I should explain that I am chief engineer to a firm in the little Midland town of Millingham, where, since our father's death, my sister and I have lived happily together. Wisely, we spend our holidays apart, and I, when I can, take mine in small doses. It suits my business arrangements to do so, and I spend such periods of leisure as I can snatch from my work in playing in the lawn tennis tournaments at the neighboring small towns. Given kindly weather, I challenge any one to name a more enjoyable little holiday.

It is five years since I first went to Merchester, and my friendship with the Hansons dates from then. Ethel, I remember, had not left school, but had obtained a special holiday for the event.

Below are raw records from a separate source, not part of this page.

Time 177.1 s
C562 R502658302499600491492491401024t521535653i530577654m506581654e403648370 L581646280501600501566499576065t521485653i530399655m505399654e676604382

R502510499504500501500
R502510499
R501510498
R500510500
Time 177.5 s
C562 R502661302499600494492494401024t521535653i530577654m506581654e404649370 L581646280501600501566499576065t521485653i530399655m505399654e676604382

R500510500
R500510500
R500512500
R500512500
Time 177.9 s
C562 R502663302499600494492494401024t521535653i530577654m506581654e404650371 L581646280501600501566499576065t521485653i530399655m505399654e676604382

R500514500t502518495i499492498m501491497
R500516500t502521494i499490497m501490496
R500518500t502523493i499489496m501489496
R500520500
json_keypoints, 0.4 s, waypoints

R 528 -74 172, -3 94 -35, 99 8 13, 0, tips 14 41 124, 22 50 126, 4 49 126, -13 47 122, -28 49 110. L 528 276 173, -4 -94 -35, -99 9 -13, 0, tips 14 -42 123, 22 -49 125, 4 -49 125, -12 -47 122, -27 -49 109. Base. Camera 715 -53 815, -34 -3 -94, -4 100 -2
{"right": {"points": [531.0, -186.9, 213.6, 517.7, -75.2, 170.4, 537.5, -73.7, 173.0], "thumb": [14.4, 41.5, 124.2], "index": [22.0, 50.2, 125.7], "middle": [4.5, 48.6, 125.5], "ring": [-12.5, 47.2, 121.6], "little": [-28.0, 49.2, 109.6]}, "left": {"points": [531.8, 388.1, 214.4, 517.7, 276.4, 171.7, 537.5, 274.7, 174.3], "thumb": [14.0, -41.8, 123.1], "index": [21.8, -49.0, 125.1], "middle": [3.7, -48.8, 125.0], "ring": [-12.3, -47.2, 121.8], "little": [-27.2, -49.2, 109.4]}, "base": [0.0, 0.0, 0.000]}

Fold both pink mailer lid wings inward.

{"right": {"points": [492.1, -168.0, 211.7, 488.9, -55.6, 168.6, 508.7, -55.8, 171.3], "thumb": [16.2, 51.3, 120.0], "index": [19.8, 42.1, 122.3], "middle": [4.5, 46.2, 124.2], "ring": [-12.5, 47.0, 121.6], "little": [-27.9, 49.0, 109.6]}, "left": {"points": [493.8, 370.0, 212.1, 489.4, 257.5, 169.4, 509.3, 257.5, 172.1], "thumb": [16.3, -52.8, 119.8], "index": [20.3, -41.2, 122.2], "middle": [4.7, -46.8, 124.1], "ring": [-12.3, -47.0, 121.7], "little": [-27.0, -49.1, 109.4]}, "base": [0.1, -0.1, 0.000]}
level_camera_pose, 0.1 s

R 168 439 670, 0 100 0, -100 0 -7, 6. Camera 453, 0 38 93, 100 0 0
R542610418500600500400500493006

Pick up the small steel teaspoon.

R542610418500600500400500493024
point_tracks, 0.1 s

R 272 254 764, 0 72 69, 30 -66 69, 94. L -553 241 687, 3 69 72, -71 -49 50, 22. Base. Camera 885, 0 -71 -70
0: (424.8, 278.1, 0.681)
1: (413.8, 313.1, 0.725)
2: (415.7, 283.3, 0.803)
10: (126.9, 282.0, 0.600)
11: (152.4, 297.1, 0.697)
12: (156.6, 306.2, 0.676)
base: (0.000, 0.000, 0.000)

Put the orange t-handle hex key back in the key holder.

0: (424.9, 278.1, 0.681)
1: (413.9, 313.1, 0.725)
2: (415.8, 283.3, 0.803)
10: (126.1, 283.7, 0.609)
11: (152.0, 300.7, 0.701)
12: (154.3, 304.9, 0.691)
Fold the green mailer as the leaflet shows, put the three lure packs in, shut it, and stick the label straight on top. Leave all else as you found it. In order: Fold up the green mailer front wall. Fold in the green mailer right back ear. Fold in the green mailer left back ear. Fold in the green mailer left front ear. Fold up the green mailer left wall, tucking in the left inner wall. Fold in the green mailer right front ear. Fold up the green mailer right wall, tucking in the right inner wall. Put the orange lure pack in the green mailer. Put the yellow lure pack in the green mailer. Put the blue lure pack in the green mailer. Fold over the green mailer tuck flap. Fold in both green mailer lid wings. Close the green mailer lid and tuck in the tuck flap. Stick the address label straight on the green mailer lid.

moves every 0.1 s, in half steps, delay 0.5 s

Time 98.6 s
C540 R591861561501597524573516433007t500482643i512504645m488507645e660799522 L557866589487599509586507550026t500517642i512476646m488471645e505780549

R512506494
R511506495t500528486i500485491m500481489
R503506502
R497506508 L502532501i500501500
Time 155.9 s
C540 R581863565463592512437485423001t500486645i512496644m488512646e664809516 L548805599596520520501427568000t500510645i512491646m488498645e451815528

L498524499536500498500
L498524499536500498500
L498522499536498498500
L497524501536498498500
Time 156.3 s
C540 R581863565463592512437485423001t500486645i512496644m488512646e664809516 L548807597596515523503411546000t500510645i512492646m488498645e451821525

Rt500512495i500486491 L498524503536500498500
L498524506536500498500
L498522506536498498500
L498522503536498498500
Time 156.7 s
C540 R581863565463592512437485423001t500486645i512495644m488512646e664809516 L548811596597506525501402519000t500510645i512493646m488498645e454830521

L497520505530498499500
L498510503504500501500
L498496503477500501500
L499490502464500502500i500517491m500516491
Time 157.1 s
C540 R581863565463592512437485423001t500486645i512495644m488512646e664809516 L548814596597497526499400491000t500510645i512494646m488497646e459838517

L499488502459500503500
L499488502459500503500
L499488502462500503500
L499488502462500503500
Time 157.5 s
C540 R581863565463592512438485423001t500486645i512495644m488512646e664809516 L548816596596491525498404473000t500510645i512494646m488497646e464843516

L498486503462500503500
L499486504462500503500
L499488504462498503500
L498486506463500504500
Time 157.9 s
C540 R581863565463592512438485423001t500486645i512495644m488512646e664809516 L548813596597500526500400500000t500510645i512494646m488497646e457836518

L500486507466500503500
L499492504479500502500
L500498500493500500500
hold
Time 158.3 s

You will see that in her letter she refers to my age and gray hairs, but she is one of those intensely young things to whom anything over thirty is well on the downward slope. I am thirty-eight, moderately good at my work, and hardly that at games. I know that I am quiet, and I believe that my friends count me dull. Indeed, I can lay claim to only one exceptional quality of any kind whatever, and that, my remarkably acute sense of hearing, is nothing but an accident of birth.